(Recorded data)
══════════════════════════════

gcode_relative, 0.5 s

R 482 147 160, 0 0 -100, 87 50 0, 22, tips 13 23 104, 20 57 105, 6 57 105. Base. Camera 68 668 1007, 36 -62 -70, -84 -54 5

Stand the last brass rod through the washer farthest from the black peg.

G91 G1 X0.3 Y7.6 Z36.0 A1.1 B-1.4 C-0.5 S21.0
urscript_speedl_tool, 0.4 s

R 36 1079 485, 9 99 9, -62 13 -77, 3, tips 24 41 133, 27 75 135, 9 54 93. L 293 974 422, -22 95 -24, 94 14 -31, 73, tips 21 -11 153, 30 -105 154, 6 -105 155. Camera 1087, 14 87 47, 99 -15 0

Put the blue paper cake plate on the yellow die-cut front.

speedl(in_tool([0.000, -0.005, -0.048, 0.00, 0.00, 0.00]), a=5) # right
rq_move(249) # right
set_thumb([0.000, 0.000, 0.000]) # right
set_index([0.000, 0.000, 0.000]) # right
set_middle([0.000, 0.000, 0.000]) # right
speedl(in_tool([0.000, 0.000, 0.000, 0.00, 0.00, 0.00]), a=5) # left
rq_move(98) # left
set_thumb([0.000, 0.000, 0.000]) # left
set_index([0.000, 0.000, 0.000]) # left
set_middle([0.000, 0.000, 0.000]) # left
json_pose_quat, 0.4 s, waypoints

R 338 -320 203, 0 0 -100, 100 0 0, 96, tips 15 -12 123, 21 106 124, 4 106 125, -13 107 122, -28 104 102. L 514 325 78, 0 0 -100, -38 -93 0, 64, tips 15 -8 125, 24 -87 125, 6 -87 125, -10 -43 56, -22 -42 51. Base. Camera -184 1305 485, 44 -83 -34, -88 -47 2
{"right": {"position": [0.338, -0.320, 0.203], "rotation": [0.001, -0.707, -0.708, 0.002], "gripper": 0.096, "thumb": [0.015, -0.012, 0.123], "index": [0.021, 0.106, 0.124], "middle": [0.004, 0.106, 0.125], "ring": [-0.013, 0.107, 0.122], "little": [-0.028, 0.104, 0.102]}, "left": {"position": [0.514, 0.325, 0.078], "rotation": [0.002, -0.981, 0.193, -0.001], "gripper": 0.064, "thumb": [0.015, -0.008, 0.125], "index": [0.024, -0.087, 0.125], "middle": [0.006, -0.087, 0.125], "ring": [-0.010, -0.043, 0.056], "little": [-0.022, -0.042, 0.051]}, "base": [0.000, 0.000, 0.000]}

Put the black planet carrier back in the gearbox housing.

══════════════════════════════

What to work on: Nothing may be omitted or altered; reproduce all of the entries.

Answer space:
gcode_relative, 0.5 s

R 482 147 160, 0 0 -100, 87 50 0, 22, tips 13 23 104, 20 57 105, 6 57 105. Base. Camera 68 668 1007, 36 -62 -70, -84 -54 5

Stand the last brass rod through the washer farthest from the black peg.

G91 G1 X0.3 Y7.6 Z36.0 A1.1 B-1.4 C-0.5 S21.0
urscript_speedl_tool, 0.4 s

R 36 1079 485, 9 99 9, -62 13 -77, 3, tips 24 41 133, 27 75 135, 9 54 93. L 293 974 422, -22 95 -24, 94 14 -31, 73, tips 21 -11 153, 30 -105 154, 6 -105 155. Camera 1087, 14 87 47, 99 -15 0

Put the blue paper cake plate on the yellow die-cut front.

speedl(in_tool([0.000, -0.005, -0.048, 0.00, 0.00, 0.00]), a=5) # right
rq_move(249) # right
set_thumb([0.000, 0.000, 0.000]) # right
set_index([0.000, 0.000, 0.000]) # right
set_middle([0.000, 0.000, 0.000]) # right
speedl(in_tool([0.000, 0.000, 0.000, 0.00, 0.00, 0.00]), a=5) # left
rq_move(98) # left
set_thumb([0.000, 0.000, 0.000]) # left
set_index([0.000, 0.000, 0.000]) # left
set_middle([0.000, 0.000, 0.000]) # left
json_pose_quat, 0.4 s, waypoints

R 338 -320 203, 0 0 -100, 100 0 0, 96, tips 15 -12 123, 21 106 124, 4 106 125, -13 107 122, -28 104 102. L 514 325 78, 0 0 -100, -38 -93 0, 64, tips 15 -8 125, 24 -87 125, 6 -87 125, -10 -43 56, -22 -42 51. Base. Camera -184 1305 485, 44 -83 -34, -88 -47 2
{"right": {"position": [0.338, -0.320, 0.203], "rotation": [0.001, -0.707, -0.708, 0.002], "gripper": 0.096, "thumb": [0.015, -0.012, 0.123], "index": [0.021, 0.106, 0.124], "middle": [0.004, 0.106, 0.125], "ring": [-0.013, 0.107, 0.122], "little": [-0.028, 0.104, 0.102]}, "left": {"position": [0.514, 0.325, 0.078], "rotation": [0.002, -0.981, 0.193, -0.001], "gripper": 0.064, "thumb": [0.015, -0.008, 0.125], "index": [0.024, -0.087, 0.125], "middle": [0.006, -0.087, 0.125], "ring": [-0.010, -0.043, 0.056], "little": [-0.022, -0.042, 0.051]}, "base": [0.000, 0.000, 0.000]}

Put the black planet carrier back in the gearbox housing.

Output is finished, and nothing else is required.